Петрович вытаращил глаза на Николая и, качая круглой, плохо выбритой головой в зелёной тюбетейке, произнёс своё извечное:
– Ох, люди! Ох, люди! – Помолчал и добавил: – Господи, какой же негодяй этот Ат-Чанар. Ведь его самого и его сына хан так любит, а он же беспардонно и подло предаёт и грабит своего благодетеля, великого и могущественного, обожаемого всеми нами хана, Мухаммеда-Рахима.
Николай одобрительно кивнул и поднял большой палец вверх.
– И к тому же, как мне стало известно, этот подлый Ат-Чанар принимает в своём доме персидского лазутчика Сулейман-хана и английского шпиона майора Бартона, которые пробрались в Хиву с целью поддержать раздуваемый здесь персами и бухарским эмиром заговор против нашего любимого Мухаммед-Рахим-хана. Эх, как бы предупредить могущественного хивинского хана и указать ему, что подлые лазутчики скрываются у него в караван-сарае, что у крытого рынка Палван-дерваза. О, если бы великий Мухаммед-Рахим-хан принял меня, то я бы смог его убедить, что и сардарь Ермолов, и сам наш белый царь желают ему только добра и готовы поддержать его в борьбе с этими подлыми персами, англичанами и вероломными бухарцами, которые спят и видят, чтобы присоединить к себе такие чудесные и плодородные хивинские земли.
– Ох, люди! Ох, люди! – сокрушённо закивал Петрович и хитро взглянул на капитана.
Они встали и не спеша вышли во двор. А сидящий за стеной ханский человек оторвал ухо от подслушивающего отверстия в стене, перечёл записи и бегом выбежал из душной комнатёнки, где томился дни и ночи напролёт. Наконец-то он выудил важные сведения, хан будет очень доволен, ведь дело шло о государственной измене! Через несколько часов гонец спешно прискакал в Хиву, и хан с интересом выслушал, когда его секретарь прочитал ему разговор русских между собой. Крутые действия последовали незамедлительно. Ханские воины из его личной гвардии бесцеремонно и решительно вломились к Ат-Чанару и с помощью услужливого молодого слуги быстро нашли компрометирующие отца ханского любимца бумаги и огромную сумму денег и драгоценностей в тайном хранилище под землёй. А в это же время в караван-сарае шла отчаянная схватка между Сулейман-ханом и хивинскими воинами. Майор Бартон тем временем, не оказывая никакого сопротивления, сдался хивинским властям. Отчаянный же туркмен, убив трёх нападающих, удрал по крышам тесно стоявших в Ичан-кале домов.

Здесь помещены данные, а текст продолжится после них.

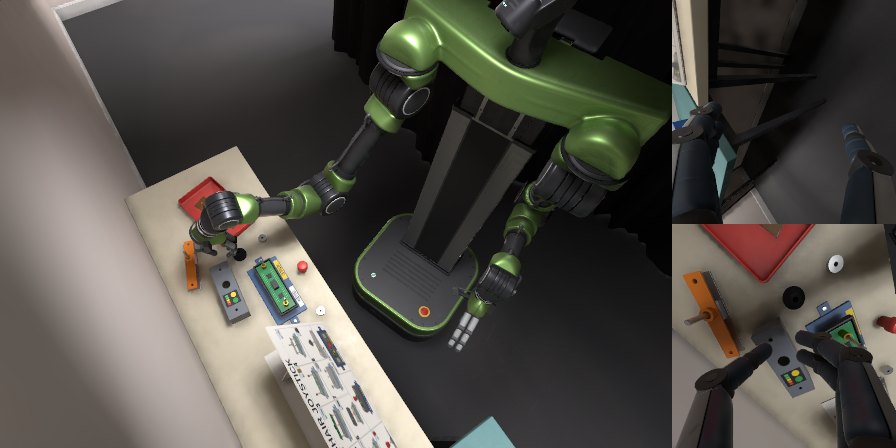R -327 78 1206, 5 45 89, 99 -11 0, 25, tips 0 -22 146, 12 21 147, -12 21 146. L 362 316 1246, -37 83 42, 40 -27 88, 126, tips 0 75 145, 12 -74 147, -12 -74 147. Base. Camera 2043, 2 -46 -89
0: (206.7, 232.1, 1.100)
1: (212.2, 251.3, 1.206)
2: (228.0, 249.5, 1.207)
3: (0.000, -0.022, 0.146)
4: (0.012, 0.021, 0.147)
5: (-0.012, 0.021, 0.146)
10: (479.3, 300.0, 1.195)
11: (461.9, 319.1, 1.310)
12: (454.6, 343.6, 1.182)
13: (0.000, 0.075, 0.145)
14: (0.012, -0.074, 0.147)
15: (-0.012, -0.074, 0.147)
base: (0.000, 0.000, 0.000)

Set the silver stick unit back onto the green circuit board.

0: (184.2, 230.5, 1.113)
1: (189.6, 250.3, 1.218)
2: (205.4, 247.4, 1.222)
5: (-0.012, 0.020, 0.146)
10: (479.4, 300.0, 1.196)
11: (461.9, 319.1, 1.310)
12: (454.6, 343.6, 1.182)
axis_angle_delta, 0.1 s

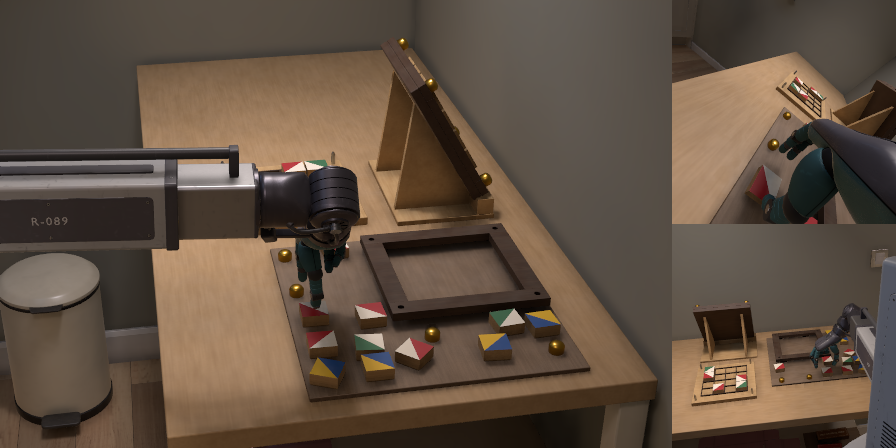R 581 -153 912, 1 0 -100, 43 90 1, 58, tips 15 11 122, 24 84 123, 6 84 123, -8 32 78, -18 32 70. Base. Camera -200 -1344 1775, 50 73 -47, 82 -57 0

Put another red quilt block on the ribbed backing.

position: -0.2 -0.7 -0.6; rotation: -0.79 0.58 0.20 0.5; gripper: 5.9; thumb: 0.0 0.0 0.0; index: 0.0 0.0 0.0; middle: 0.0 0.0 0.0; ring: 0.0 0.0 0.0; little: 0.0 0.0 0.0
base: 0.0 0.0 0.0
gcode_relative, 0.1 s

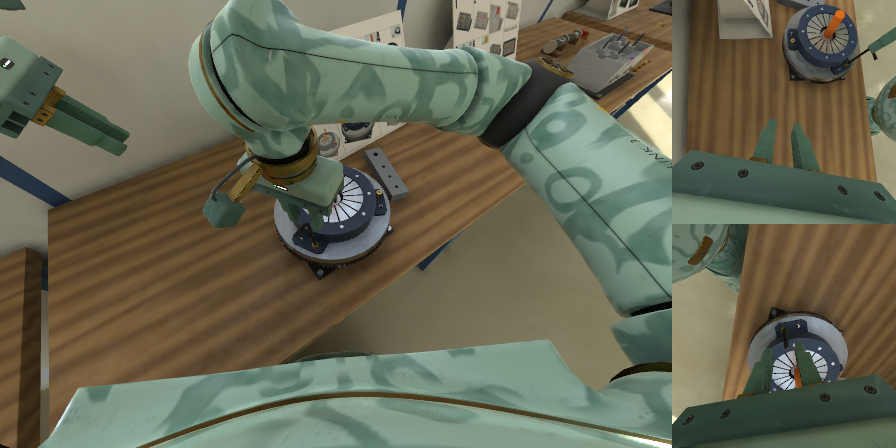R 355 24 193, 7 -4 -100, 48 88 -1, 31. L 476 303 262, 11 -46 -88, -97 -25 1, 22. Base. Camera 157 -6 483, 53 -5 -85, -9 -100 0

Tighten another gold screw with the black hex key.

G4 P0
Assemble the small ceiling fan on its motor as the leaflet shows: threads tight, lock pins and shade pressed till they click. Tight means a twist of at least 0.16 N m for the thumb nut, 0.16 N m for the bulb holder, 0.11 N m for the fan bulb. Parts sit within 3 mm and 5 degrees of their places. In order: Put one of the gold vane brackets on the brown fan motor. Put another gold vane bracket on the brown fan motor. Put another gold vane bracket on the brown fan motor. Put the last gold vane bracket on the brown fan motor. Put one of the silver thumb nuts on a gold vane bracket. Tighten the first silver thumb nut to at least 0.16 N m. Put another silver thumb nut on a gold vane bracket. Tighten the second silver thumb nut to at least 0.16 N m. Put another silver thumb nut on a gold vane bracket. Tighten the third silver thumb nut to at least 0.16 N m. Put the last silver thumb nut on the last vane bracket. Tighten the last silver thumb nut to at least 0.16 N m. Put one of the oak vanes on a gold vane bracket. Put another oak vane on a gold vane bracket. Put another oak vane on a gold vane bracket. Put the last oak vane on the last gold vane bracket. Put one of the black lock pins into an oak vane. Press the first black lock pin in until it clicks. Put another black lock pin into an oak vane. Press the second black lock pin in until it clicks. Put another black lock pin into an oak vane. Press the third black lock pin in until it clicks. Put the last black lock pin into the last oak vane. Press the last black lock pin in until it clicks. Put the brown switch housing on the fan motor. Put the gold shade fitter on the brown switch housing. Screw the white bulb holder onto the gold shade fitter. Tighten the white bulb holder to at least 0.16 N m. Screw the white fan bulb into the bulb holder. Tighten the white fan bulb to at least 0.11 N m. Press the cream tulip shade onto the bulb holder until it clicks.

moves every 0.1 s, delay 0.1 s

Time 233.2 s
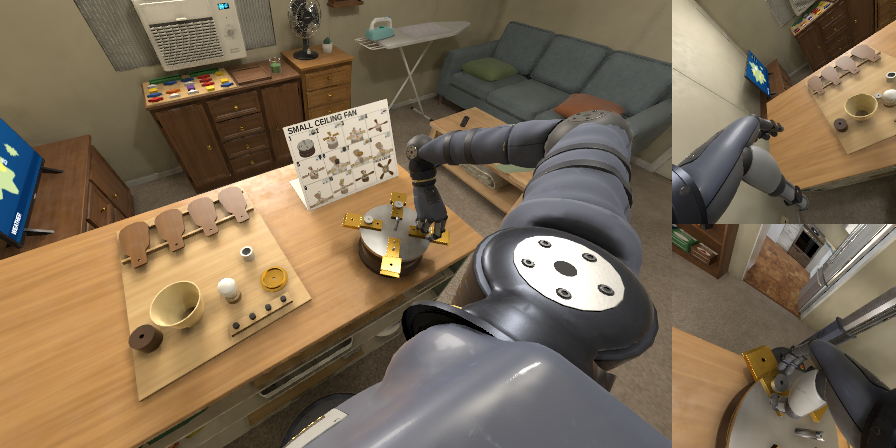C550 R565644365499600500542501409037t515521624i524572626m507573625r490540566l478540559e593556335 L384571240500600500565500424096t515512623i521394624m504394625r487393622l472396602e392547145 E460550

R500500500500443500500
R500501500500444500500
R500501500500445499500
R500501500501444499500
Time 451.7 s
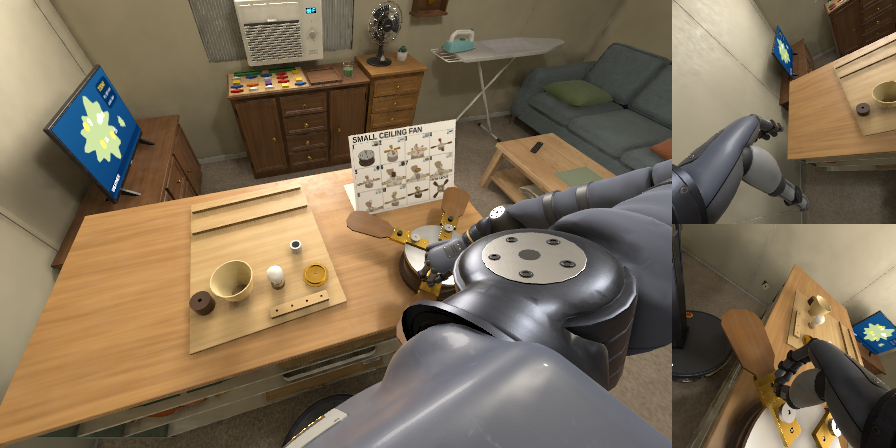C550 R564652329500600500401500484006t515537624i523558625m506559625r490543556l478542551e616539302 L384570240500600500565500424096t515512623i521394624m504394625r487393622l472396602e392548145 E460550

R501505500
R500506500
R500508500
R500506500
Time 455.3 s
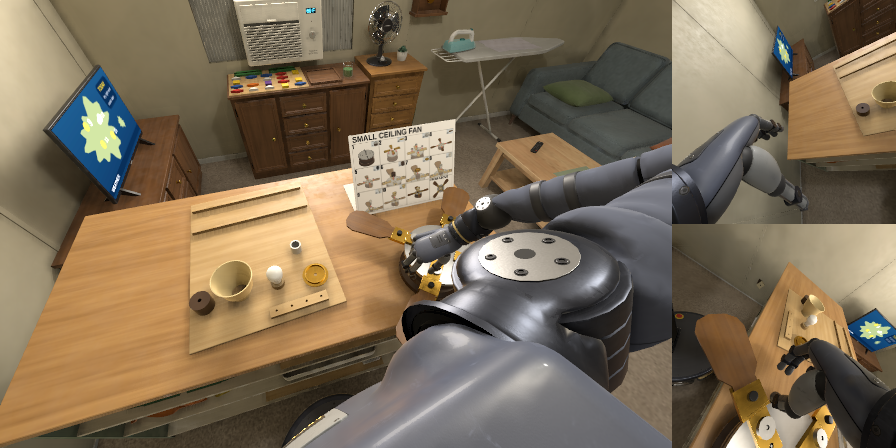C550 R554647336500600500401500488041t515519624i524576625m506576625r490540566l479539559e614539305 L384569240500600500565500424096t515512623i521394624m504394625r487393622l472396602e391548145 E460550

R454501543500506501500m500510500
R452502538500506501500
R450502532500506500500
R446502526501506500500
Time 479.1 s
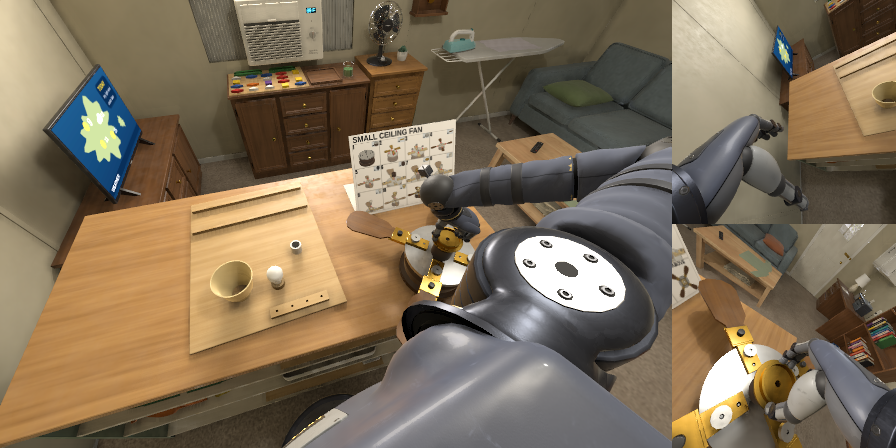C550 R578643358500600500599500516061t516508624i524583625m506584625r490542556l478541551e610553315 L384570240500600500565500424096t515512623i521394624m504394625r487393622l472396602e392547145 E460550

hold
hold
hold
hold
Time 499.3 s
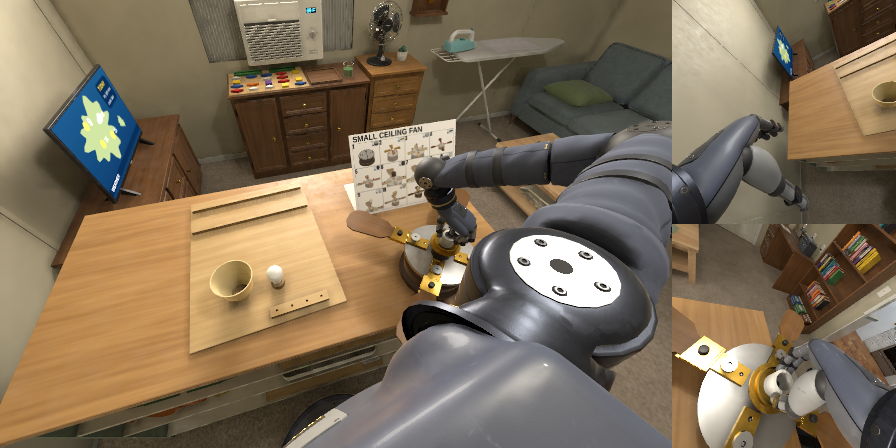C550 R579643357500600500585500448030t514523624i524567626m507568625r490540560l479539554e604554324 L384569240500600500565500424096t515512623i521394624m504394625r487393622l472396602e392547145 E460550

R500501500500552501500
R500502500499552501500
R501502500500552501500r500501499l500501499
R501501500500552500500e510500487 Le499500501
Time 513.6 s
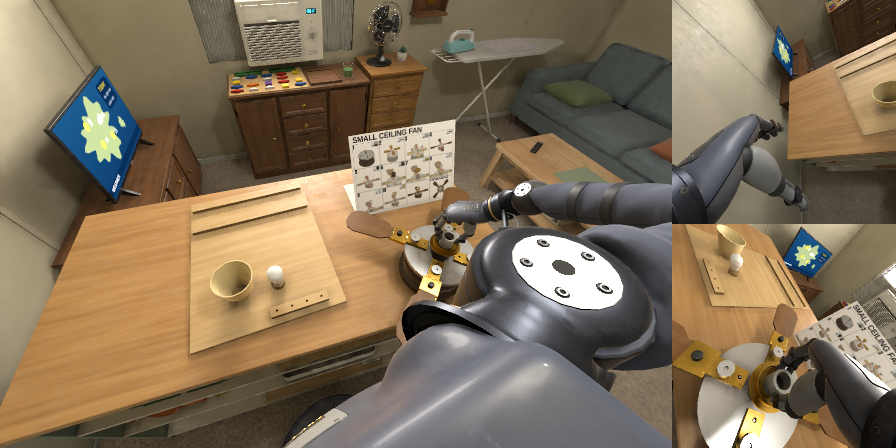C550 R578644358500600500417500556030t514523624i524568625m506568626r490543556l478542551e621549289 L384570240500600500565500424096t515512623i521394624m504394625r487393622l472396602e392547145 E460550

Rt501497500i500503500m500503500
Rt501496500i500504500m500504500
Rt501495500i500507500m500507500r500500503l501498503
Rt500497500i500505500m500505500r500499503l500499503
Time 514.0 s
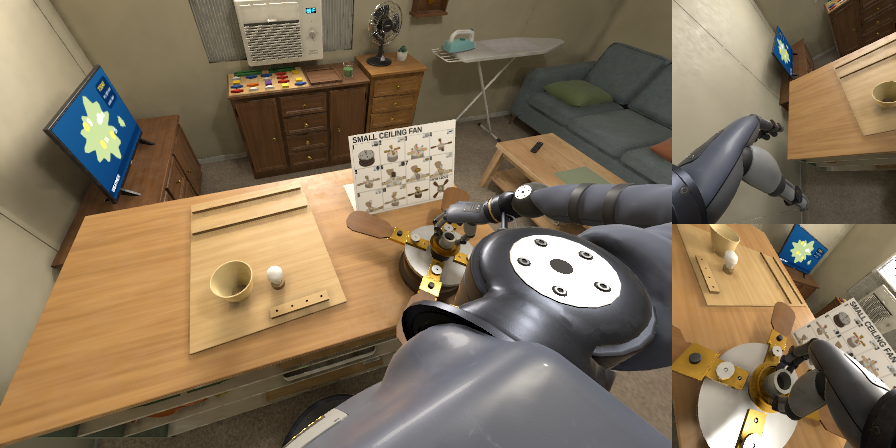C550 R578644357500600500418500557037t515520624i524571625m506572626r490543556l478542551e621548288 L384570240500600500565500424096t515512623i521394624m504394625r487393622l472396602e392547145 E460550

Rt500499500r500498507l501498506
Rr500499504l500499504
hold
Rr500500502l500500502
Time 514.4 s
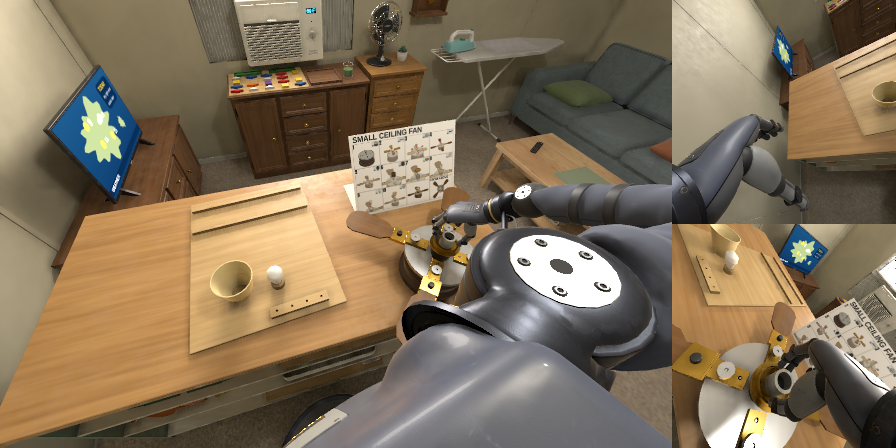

Кода хану доложили о результатах операции, он был вне себя от бешенства. Оказывается, всё, о чём говорили эти русские, подтвердилось. Отец его любимца замешан в самую подлую измену! Мухаммед-Рахим-хан взял нити расследования дела в свои могучие руки. А это он делать умел. Ат-Чанар продержался на дыбе всего десять минут, а потом заговорил. Очевидно стало, что это ненавистные персы баламутили, как всегда, воду. Они хотели во что бы то ни стало прикончить русского посла, а ответственность за убийство взвалить на хивинского хана. Хозяин Хивы подумал, мрачно глядя на подвешенного к потолку подземелья голого, худого как скелет Ат-Чанара, и приказал отрубить ему голову и выставить её на базаре в назидание всем.
– Привести ко мне англичанина, – приказал Мухаммед-Рахим и пошёл из пропахшего чадом факелов и человеческим палёным мясом подвала наверх, где его в одной из уютных комнат ждал уже майор Бартон.
Разговор хана с невозмутимым англичанином сначала начался на повышенных тонах. Но ледяное спокойствие Бартона и его железная логика вскоре поумерили пыл хивинского властителя.
– Интересы Британской империи отнюдь не совпадают с персидскими, – уверял коварный англичанин. – Мы готовы поддержать вас против кровожадных персов и оружием, и военными советниками, и деньгами. Англия не скупится, когда надо помогать своим друзьям. Кстати, я хочу передать вам вот эти драгоценности как знак уважения и надежды на наши будущие дружественные, союзные отношения.
Майор, как фокусник, вынул откуда-то из-под просторного синего, на вате, халата несколько мешочков с драгоценностями. У хана засверкали глаза поярче тех брильянтов и изумрудов, которые он высыпал на огромные белые ладони. Мухаммед-Рахим разбирался в драгоценных камнях. Эти явно были из сокровищницы какого-нибудь индийского раджи и стоили огромных денег. Вместе с сокровищами Ат-Чанара государственная казна ханства в один день значительно пополнилась.
– А что вы потребуете взамен заключения союзного с вами договора? – спросил хан, убирая поспешно полученные драгоценности.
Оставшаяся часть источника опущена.